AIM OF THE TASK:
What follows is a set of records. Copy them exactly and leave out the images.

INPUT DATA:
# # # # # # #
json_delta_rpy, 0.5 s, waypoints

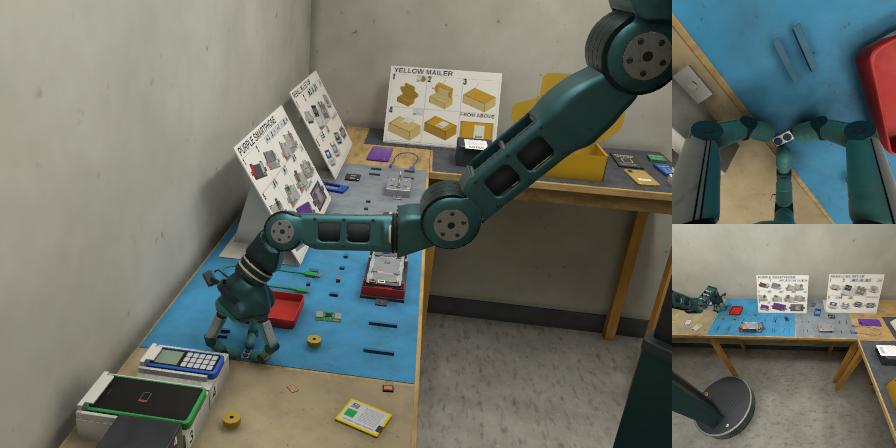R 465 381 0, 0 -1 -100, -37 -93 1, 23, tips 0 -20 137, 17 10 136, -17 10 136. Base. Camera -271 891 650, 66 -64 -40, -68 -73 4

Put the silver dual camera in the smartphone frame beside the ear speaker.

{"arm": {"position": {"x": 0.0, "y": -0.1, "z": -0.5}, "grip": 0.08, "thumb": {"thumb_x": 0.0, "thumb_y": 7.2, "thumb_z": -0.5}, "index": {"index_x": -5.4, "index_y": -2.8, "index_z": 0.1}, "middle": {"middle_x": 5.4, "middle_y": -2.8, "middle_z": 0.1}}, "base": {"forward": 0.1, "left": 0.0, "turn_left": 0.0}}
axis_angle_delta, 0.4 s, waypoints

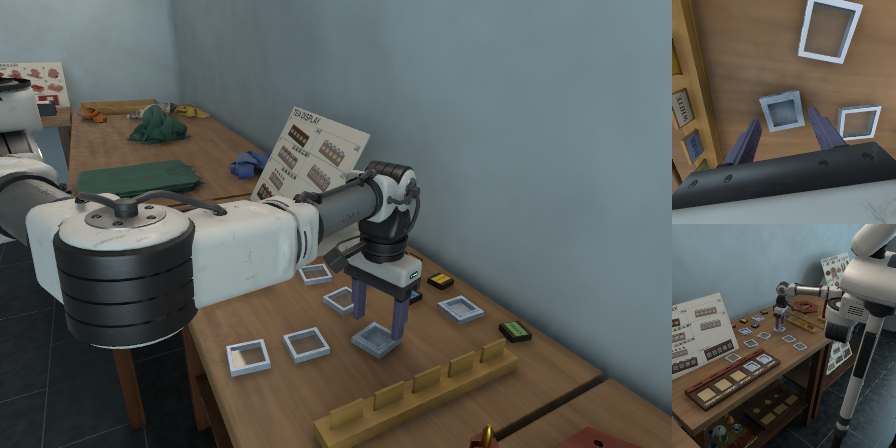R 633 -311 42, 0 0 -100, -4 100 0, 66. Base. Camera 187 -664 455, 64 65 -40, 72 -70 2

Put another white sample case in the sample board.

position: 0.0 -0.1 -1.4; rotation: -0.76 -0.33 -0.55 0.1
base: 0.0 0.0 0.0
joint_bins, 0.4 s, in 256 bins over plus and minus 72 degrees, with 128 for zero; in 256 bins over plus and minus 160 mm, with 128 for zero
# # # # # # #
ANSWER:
json_delta_rpy, 0.5 s, waypoints

R 465 381 0, 0 -1 -100, -37 -93 1, 23, tips 0 -20 137, 17 10 136, -17 10 136. Base. Camera -271 891 650, 66 -64 -40, -68 -73 4

Put the silver dual camera in the smartphone frame beside the ear speaker.

{"arm": {"position": {"x": 0.0, "y": -0.1, "z": -0.5}, "grip": 0.08, "thumb": {"thumb_x": 0.0, "thumb_y": 7.2, "thumb_z": -0.5}, "index": {"index_x": -5.4, "index_y": -2.8, "index_z": 0.1}, "middle": {"middle_x": 5.4, "middle_y": -2.8, "middle_z": 0.1}}, "base": {"forward": 0.1, "left": 0.0, "turn_left": 0.0}}
axis_angle_delta, 0.4 s, waypoints

R 633 -311 42, 0 0 -100, -4 100 0, 66. Base. Camera 187 -664 455, 64 65 -40, 72 -70 2

Put another white sample case in the sample board.

position: 0.0 -0.1 -1.4; rotation: -0.76 -0.33 -0.55 0.1
base: 0.0 0.0 0.0
joint_bins, 0.4 s, in 256 bins over plus and minus 72 degrees, with 128 for zero; in 256 bins over plus and minus 160 mm, with 128 for zero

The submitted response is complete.